毎週発行している「WWDJAPAN」は、ファッション&ビューティの潮流やムーブメントの分析、ニュースの深堀りなどを通じて、業界の面白さ・奥深さを提供しています。巻頭特集では特に注目のキーワードやカテゴリー、市場をテーマに、業界活性化を図るべく熱いメッセージを発信。ここでは、そんな特集を担当記者がざっくばらんに振り返ります。(この記事は「WWDJAPAN」2024年6月24日号からの抜粋です)
本橋:年に2度のリアルトレンド特集は、百貨店や駅ビルに出店するブランドの新作トレンドが総覧できる内容です。近年はベーシック回帰の傾向が強く、2024年秋冬展示会を回っていても、服そのものに新味を見いだすのは難しかったのが正直なところでした。
五十君:そうですね。本当にベーシックなものが多いので、袖を何回まくるとか、レイヤードで着こなしに小技を効かせることがオシャレ度を上げる決め手になっている印象でした。表紙もミニスカートのウエストからのぞく網タイツなど、意外性のある小物を合わせていて、今シーズンを象徴していると感じました。
本橋:表紙は春夏号に続いて濱本愛弓さんにスタイリングをお願いしました。僕としてはブラウンの、大きめなレザーライダースジャケットが新鮮に映りました。レイヤードも多用していましたね。例えばジレは、秋はシャツの上、冬は軽めのコートの上に羽織るというように1枚差し込むだけで今年らしく仕上がりますし、気温に応じて着こなしを変え、長く着られます。
五十君:どこも暖冬に対して意識が向いていましたね。重いウールのロングコートではなく、カーディガンのようなジャケットやジレのバリエーションが目立ちました。私は「ジーユー(GU)」が打ち出すバレルレッグボトムスが気になりました。「カレンソロジー(CURENSOLOGY)」でもこの2年くらいカーヴィーデニムパンツが売れています。「ジーユー」がドーンとやることで、トレンドとして見えやすくなるのではないでしょうか。話は変わりますが、展示会に行くと、会場の雰囲気でそのブランドの勢いが分かりますよね。
「プランク プロジェクト」に勢いを感じた
本橋:そういう意味では「プランク プロジェクト(PRANK PROJECT)」は「お客さんが新しいものを求めているし、私たちはその一歩先を行こう」という勢いを感じました。
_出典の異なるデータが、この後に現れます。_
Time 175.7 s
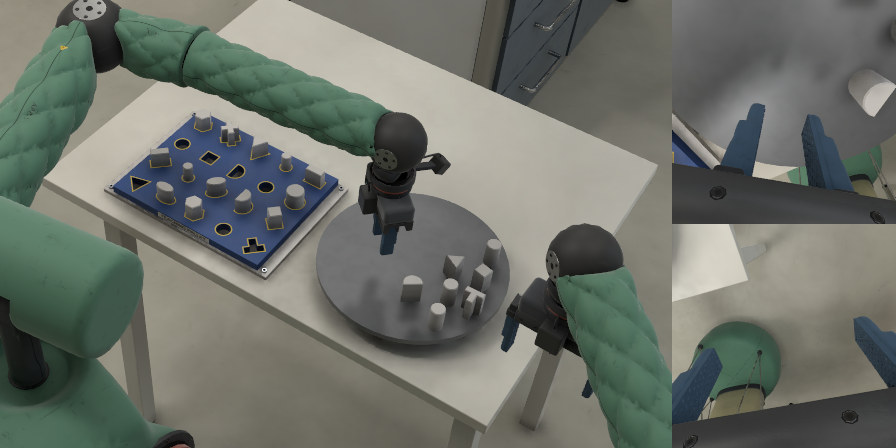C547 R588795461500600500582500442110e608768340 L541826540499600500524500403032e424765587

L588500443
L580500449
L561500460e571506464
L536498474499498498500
暖冬ですが、8〜9月から防寒衣料を打ち出す計画で、「ファッションに気温は関係ない」という思い切りがいい。ファンがブランドに求めているものが見えているから強いんでしょう。ベーシックだけれど、どのアイテムにもブランドらしいひねりが効いていて、ステ品番ナシでした。
五十君:そういう勢いは「アメリ(AMERI)」でも毎回感じますし、「カレンソロジー」もベーシックながら“らしさ”があって、スタイリングや空間演出も含めてオシャレでした。“ベーシック”は作り手・売り手の提案力が問われますね。